Initially, a pipeline that looked like this below (figure A) was not working due to input tensor exceeding a certain data range that the detection network accepted.

Figure A - Initial pipeline (not working)

After much deliberation, simply placing an Image manipulation node between the output of the still image channel and the detection network fixed this issue.

Figure B - Final ODL still image pipeline (working)

Credits to my capstone partner @vargheserg for collaborating on the ideation and implementation of the flask server, the firebase communication, as well as the web application. Credits to myself for implementing still image detection on the updater script and briefly assisting with web application + firebase on snapshot update listener.

Hardware

Tools used

• Raspberry Pi Zero 2 W
• Oak-D-Lite
• RS-281x LED strip
• Light Sensor
• Jumper cables
• 3D printer
• Solder

For the hardware component selection, we decided that the main components will be the Oak-D-Lite and the Raspberry Pi Zero 2 W. Although this is a prototype, we thought the combination of components would be the best for commercialization in the future.
In our hardware selection, we had an emphasis for a compact size, low power usage, and ease of installation to provide our priority on portability. Meanwhile, we also looked for simplistic design, as well as a balance between price, performance, and power for a hypothetical scaling production.
Our main ML computing module is the Oak-D-Lite. We decided on going with the Oak-D-Lite because the majority of the Raspberry Pi models did not have the processing power for local ML processing. Although the Google Coral and the Nvidia Jetson Nano provide stronger compute options, the Oak-D-Lite can provide comparable processing while providing us with built in stereo cameras. This allows for us to do depth sensing. It’s additionally smaller in comparison to the provided alternatives. In terms of price, the Oak-D-Lite is the cheapest out of all of the competing ML computing devices. Although the power usage could have been an issue, the other alternatives share the same problem so this was not considered in our selection process.
We decided on using a simple Raspberry Pi Zero 2 W as our interfacing device for communicating the Oak-D-Lite, Firebase, and our UI in the registration process. Out of all the Raspberry Pi’s considered, the Raspberry Pi Zero was the most compact computer with all the features and ports we require for our use case.
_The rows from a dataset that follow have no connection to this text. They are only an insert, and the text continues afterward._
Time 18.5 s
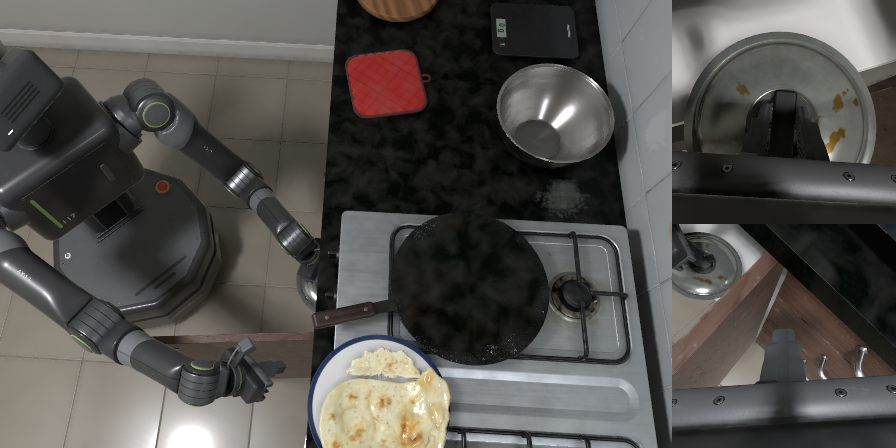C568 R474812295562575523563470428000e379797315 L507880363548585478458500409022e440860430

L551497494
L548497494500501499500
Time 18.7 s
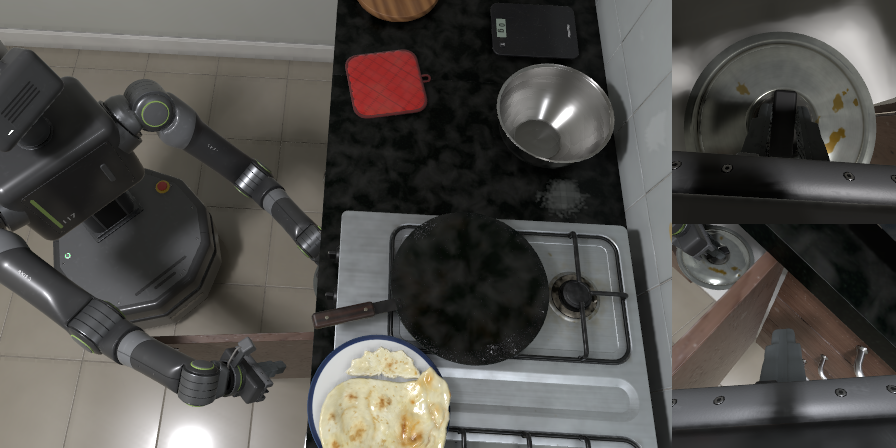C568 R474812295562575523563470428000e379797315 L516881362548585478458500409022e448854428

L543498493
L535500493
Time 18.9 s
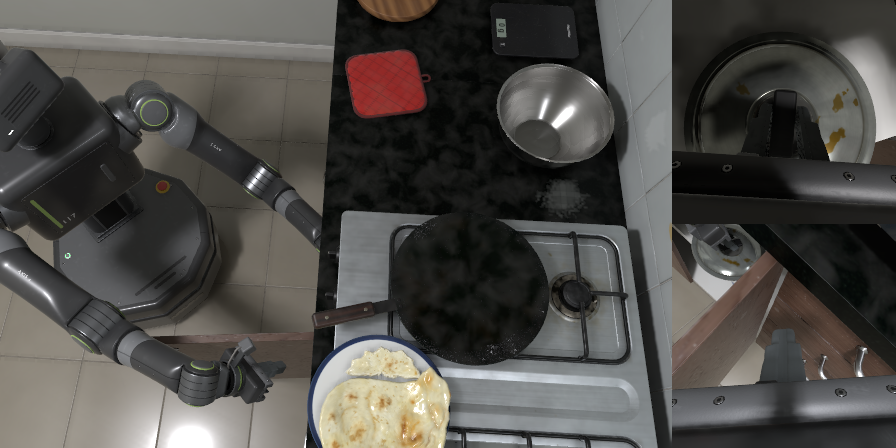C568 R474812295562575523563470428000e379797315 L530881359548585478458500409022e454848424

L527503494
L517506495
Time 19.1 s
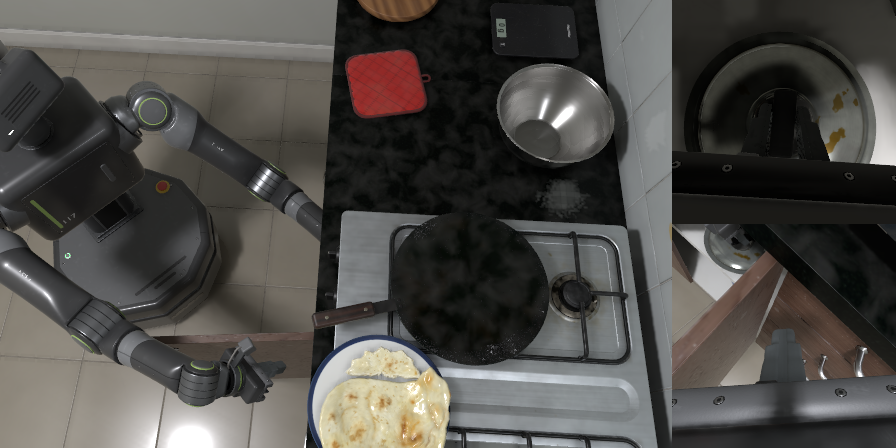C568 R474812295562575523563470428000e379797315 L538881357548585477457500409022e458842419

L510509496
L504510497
Temperature Analysis of the Oak-D-Lite

Taken from the Oak D-Lite Website, “The operating temperature range of the Robotics Vision Core 2 (die temperature) is -40 °C to 105 °C”. The idle temperature is approximately 35 °C and the camera sensor has an operating temperature of -30 °C to 70 °C. The manufacturer's stress test shows that on maximum load the enclosure reaches 55.7°C and the Chip reaches 73.53°C. As we see in the thermal camera image we can see no active cooling being used and Oak-D-Lite doing an acceptable job with dissipating the heat on its own. W

Credit to my capstone partner Brian Lee for choosing the hardware components and to myself for implementing them.

Mount Designs

We decided on two different approaches for the mount design (displayed below). One in which there would be a hinge design to attach to the shelf on your fridge door and one where we could attach with double sided tape. Both were designed with the thought of ease of use and installation with functionality being kept in mind.

Initial design to attach to fridge with double sided tape.

Alternative design to hang off shelf of fridge door.

Credits to my capstone partner @Brian-kyoudong-lee for composing (via AutoCAD) and 3D printing these mount designs.